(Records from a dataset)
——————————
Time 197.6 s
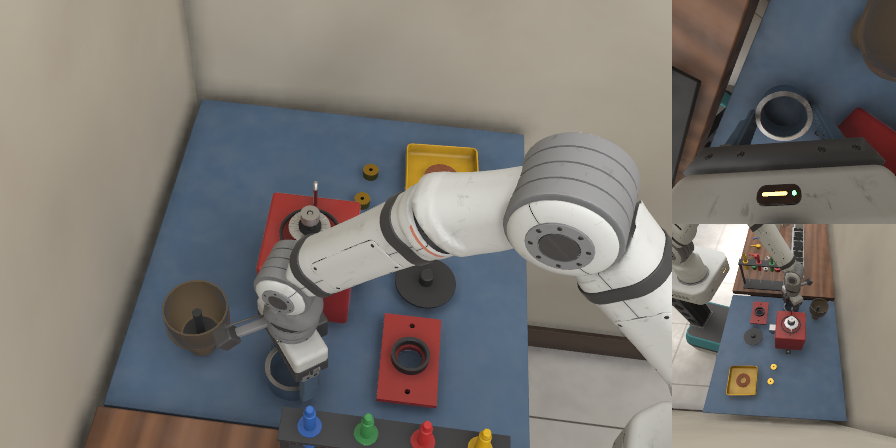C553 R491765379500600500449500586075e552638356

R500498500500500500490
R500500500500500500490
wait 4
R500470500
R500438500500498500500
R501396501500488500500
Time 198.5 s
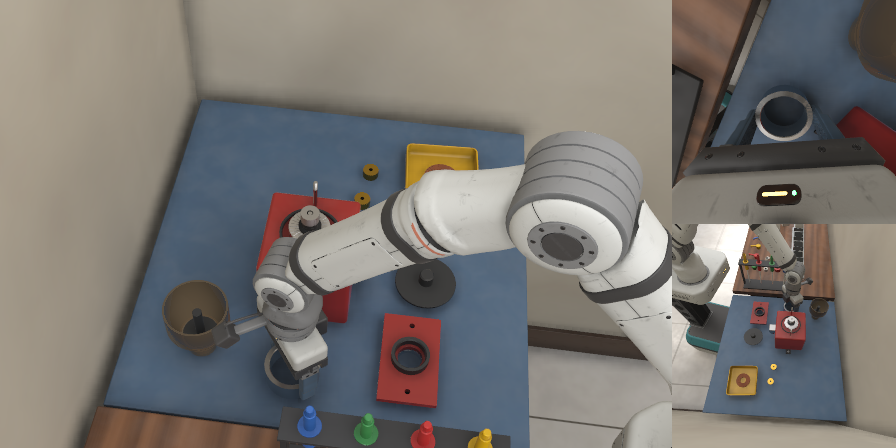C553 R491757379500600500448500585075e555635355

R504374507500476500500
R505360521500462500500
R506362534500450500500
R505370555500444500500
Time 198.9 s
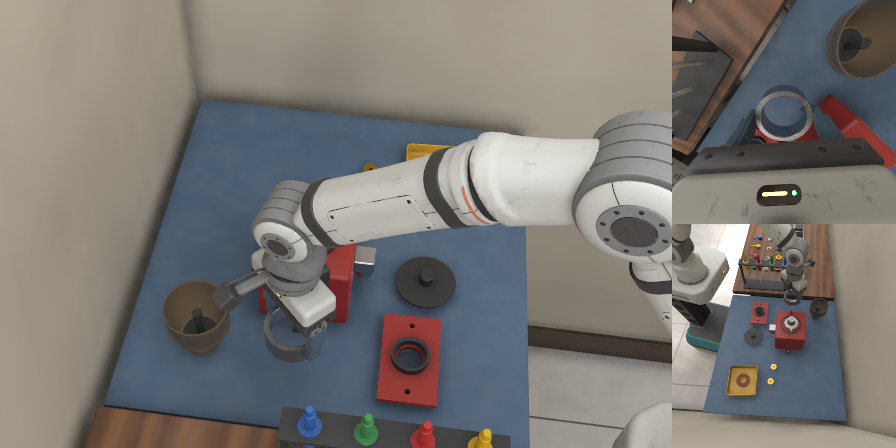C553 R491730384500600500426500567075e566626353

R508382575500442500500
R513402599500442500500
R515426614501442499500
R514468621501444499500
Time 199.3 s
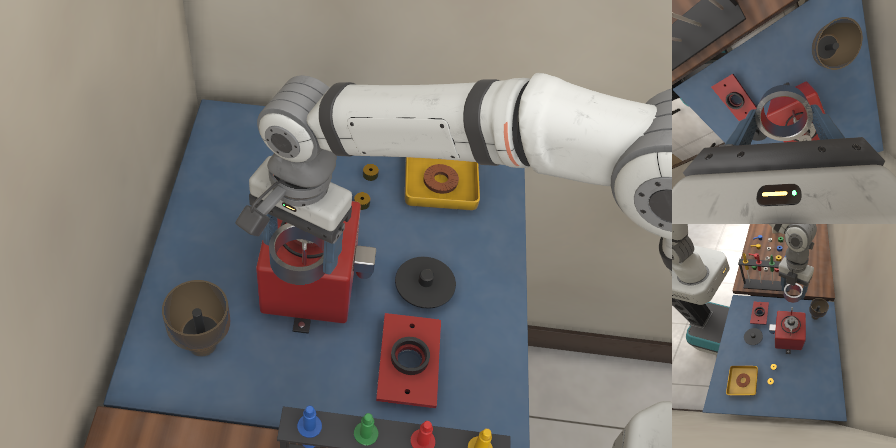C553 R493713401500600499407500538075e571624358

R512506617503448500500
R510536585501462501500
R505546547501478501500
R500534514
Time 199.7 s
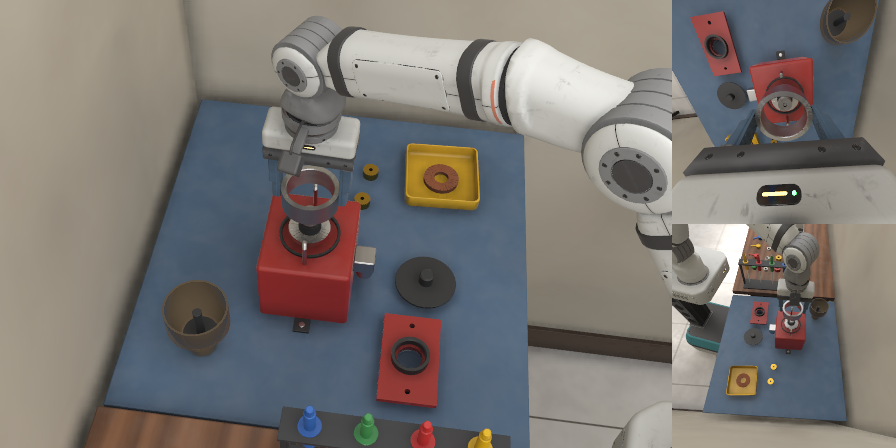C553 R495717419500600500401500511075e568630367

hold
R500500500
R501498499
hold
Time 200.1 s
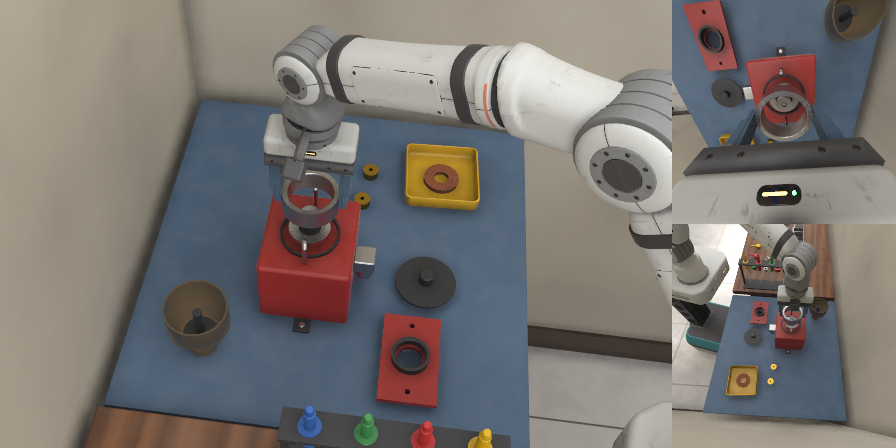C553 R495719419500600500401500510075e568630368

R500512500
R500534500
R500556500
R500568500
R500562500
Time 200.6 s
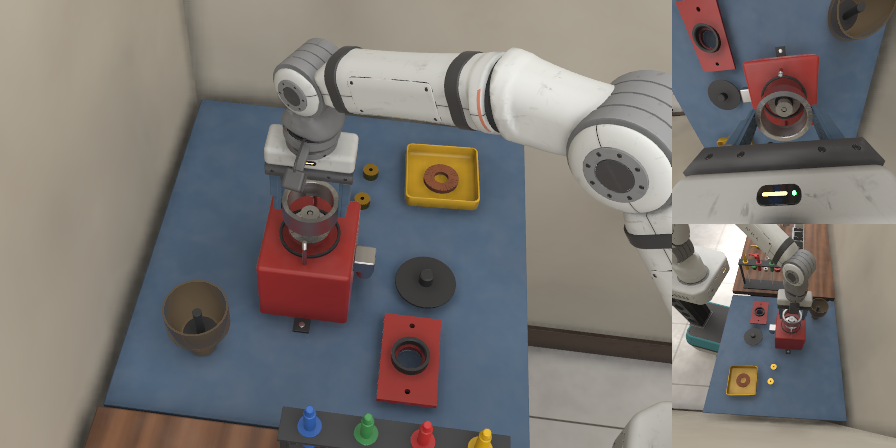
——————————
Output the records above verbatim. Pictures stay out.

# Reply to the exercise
Time 197.6 s
C553 R491765379500600500449500586075e552638356

R500498500500500500490
R500500500500500500490
wait 4
R500470500
R500438500500498500500
R501396501500488500500
Time 198.5 s
C553 R491757379500600500448500585075e555635355

R504374507500476500500
R505360521500462500500
R506362534500450500500
R505370555500444500500
Time 198.9 s
C553 R491730384500600500426500567075e566626353

R508382575500442500500
R513402599500442500500
R515426614501442499500
R514468621501444499500
Time 199.3 s
C553 R493713401500600499407500538075e571624358

R512506617503448500500
R510536585501462501500
R505546547501478501500
R500534514
Time 199.7 s
C553 R495717419500600500401500511075e568630367

hold
R500500500
R501498499
hold
Time 200.1 s
C553 R495719419500600500401500510075e568630368

R500512500
R500534500
R500556500
R500568500
R500562500
Time 200.6 s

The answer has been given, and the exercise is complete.